Since $\ds{I_{n} = -I_{-n}}$, we'll study the case $\ds{n > 0}$: \begin{align} I_{n\ >\ 0}&=\Im\int_{0}^{\pi/2}{\expo{\ic n\theta} - 1\over \sin\pars{\theta}}\,\dd\theta =\Im \int_{\verts{z}\ =\ 1 \atop {\phantom{\Huge A}0\ <\ {\rm Arg}\pars{z}\ <\ \pi/2}} {z^{n} - 1 \over \pars{z^{2} - 1}/\pars{2\ic z}}\,{\dd z \over \ic z} \\[3mm]&=2\,\Im \int_{\verts{z}\ =\ 1 \atop {\phantom{\Huge A}0\ <\ {\rm Arg}\pars{z}\ <\ \pi/2}} {1 - z^{n} \over -z^{2} + 1}\,\dd z \\[3mm]&=2\,\Im\bracks{% -\int_{1}^{0}{1 - \expo{\ic\pi n/2}y^{n} \over y^{2} + 1}\,\ic\,\dd y -\int_{0}^{1}{1 - x^{n} \over -x^{2} + 1}\,\dd x} =2\,\Re\int_{0}^{1}{1 - \expo{\ic\pi n/2}y^{n} \over y^{2} + 1}\,\dd y \\[3mm]&=\underbrace{2\int_{0}^{1}{\dd y \over y^{2} + 1}} _{\ds{=\ {\pi \over 2}}}\ -\ 2\cos\pars{n\pi \over 2}\int_{0}^{1}{y^{n}\,\dd y \over y^{2} + 1} \end{align}

$$ I_{n\ >\ 0}={\pi \over 2} -2\cos\pars{n\pi \over 2}\int_{0}^{1}{y^{n}\,\dd y \over y^{2} + 1} \,,\qquad\qquad I_{n\ <\ 0} = -I_{-n} $$

\begin{align} &\color{#c00000}{\int_{0}^{1}{y^{n}\,\dd y \over y^{2} + 1}} =\int_{0}^{\infty}{\expo{-\pars{n + 1}t} \over 1 + \expo{-2t}}\,\dd t =\sum_{\ell = 0}^{\infty}\pars{-1}^{\ell} \int_{0}^{\infty}\expo{-\pars{2\ell + n + 1}t}\,\dd t =\sum_{\ell = 0}^{\infty}{\pars{-1}^{\ell} \over 2\ell + n + 1} \\[3mm]&={1 \over 4}\bracks{\Psi\pars{n + 3 \over 4} - \Psi\pars{n + 1 \over 4}} \end{align} where $\ds{\Psi\pars{z}}$ is the Digamma Function ${\bf\mbox{6.3.1}}$.
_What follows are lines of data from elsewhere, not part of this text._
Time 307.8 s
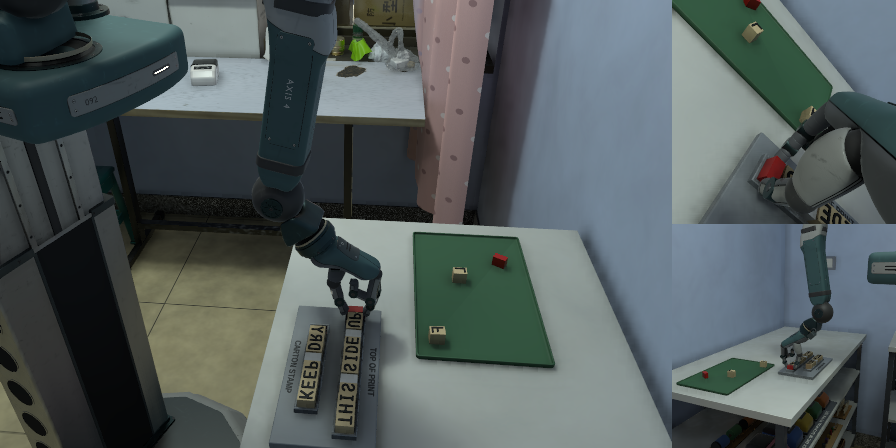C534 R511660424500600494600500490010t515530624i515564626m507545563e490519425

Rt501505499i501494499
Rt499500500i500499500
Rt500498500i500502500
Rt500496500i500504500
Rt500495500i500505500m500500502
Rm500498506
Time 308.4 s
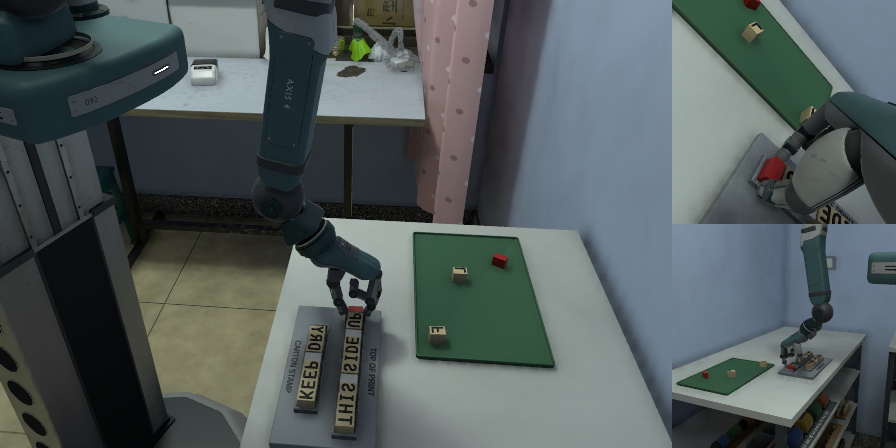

$$\color{#44f}{% I_{n}=\left\lbrace\begin{array}{lcl} -I_{-n} & \mbox{if} & n < 0 \\[1mm] 0 & \mbox{if} & n = 0 \\[3mm] \color{#c00000}{\left.\begin{array}{lcl} {\pi \over 2} & \mbox{if} & n\ \mbox{is odd} \\ {\pi \over 2} - \half\,\pars{-1}^{n/2} \bracks{\Psi\pars{n + 3 \over 4} - \Psi\pars{n + 1 \over 4}} & \mbox{if} & n\ \mbox{is even} \end{array}\right\rbrace} & \mbox{if} & n > 0 \end{array}\right.} $$